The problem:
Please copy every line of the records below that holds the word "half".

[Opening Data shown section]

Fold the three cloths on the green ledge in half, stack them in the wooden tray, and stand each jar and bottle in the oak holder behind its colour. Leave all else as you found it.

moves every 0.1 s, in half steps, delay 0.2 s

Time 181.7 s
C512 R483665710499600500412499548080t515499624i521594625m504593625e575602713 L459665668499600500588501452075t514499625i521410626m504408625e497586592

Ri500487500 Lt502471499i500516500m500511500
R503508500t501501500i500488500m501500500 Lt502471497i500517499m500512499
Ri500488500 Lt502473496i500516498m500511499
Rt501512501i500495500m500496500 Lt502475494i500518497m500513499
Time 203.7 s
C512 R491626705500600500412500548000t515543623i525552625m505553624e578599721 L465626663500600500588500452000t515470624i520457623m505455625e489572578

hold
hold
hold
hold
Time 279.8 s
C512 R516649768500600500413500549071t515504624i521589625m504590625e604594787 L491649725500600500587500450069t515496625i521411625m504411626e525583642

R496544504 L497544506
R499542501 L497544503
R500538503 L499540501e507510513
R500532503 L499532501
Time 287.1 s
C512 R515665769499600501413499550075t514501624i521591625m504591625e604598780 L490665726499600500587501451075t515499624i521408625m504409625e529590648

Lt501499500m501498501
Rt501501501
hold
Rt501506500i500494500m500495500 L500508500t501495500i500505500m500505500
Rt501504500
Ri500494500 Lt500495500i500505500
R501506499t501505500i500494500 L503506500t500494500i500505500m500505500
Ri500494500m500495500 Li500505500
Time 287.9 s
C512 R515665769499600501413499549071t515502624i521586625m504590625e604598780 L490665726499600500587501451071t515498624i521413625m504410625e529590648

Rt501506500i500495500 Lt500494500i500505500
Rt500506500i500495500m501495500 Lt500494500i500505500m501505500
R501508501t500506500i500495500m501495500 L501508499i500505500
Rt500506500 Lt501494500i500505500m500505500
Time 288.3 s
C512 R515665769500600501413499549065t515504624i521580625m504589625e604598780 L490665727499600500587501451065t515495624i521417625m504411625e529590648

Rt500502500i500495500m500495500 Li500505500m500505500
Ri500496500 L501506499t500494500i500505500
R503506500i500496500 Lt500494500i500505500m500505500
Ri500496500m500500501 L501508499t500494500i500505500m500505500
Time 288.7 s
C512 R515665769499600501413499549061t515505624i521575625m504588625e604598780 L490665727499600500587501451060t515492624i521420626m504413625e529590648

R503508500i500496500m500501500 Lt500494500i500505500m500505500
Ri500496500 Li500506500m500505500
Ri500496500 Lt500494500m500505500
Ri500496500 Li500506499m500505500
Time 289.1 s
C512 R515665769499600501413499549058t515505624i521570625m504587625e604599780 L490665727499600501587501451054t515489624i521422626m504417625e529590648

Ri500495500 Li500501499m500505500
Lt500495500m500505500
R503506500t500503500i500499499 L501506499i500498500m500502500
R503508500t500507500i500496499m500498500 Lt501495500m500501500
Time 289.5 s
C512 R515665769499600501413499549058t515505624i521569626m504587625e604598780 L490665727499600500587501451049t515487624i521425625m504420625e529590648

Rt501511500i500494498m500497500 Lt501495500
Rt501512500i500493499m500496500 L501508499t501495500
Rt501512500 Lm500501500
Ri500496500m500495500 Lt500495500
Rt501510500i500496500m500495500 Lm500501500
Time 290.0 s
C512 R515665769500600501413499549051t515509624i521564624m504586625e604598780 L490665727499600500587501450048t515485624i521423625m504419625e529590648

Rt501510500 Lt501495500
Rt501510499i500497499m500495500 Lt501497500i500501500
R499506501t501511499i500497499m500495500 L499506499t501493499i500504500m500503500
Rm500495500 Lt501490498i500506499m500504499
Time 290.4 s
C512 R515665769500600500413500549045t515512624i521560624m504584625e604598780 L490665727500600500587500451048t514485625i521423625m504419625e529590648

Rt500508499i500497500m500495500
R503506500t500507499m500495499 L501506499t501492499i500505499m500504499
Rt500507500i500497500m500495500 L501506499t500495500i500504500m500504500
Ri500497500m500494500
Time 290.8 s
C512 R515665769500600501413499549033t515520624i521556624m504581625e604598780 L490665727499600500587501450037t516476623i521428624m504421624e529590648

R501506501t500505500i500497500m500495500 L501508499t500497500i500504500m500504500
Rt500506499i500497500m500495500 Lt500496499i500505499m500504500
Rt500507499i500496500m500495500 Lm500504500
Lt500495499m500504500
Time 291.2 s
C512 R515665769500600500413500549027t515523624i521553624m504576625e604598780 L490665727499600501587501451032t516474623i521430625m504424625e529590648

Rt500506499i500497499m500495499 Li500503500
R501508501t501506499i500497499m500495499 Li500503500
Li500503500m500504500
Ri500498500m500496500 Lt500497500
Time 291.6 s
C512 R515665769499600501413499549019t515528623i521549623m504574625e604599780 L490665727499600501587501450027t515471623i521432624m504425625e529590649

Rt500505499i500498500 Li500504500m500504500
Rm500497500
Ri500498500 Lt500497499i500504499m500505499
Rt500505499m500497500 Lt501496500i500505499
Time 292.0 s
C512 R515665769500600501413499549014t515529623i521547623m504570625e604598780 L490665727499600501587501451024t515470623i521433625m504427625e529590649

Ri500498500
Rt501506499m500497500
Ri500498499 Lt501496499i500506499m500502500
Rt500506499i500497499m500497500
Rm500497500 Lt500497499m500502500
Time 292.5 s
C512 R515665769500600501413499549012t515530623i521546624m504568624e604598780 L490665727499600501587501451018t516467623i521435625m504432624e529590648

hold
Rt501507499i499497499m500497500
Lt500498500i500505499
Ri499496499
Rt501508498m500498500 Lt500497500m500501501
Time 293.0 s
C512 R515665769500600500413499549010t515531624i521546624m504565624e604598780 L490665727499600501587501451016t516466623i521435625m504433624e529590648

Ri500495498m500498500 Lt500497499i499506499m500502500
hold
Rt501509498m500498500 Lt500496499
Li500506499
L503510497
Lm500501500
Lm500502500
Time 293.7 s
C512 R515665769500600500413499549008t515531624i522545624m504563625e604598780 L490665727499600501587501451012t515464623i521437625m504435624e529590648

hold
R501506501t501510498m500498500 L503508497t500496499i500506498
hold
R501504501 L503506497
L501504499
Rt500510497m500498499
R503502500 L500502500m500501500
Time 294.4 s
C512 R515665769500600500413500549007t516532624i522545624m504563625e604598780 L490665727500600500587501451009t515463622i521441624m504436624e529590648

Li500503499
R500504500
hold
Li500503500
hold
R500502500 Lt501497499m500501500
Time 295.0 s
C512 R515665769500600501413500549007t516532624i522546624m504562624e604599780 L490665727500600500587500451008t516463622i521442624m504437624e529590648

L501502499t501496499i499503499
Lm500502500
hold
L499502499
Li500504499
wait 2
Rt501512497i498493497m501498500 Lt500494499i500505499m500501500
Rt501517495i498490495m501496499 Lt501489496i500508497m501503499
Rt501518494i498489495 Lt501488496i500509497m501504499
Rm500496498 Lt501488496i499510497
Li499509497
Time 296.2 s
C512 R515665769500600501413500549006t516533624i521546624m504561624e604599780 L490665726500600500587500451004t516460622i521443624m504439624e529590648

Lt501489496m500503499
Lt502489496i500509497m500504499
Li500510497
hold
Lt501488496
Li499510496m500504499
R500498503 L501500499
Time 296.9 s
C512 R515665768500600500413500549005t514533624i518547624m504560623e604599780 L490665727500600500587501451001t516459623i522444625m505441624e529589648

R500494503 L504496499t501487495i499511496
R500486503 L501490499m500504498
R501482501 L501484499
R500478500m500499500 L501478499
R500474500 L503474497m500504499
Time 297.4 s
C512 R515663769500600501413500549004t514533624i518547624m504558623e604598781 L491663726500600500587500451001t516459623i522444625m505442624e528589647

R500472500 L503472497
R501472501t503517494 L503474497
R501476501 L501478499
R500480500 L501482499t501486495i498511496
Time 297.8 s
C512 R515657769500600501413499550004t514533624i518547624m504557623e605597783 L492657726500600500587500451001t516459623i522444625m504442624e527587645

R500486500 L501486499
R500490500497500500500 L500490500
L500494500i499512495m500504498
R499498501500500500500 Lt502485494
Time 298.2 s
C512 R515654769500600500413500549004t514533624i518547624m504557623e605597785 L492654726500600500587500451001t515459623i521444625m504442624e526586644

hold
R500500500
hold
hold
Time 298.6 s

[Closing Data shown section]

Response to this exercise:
Fold the three cloths on the green ledge in half, stack them in the wooden tray, and stand each jar and bottle in the oak holder behind its colour. Leave all else as you found it.
moves every 0.1 s, in half steps, delay 0.2 s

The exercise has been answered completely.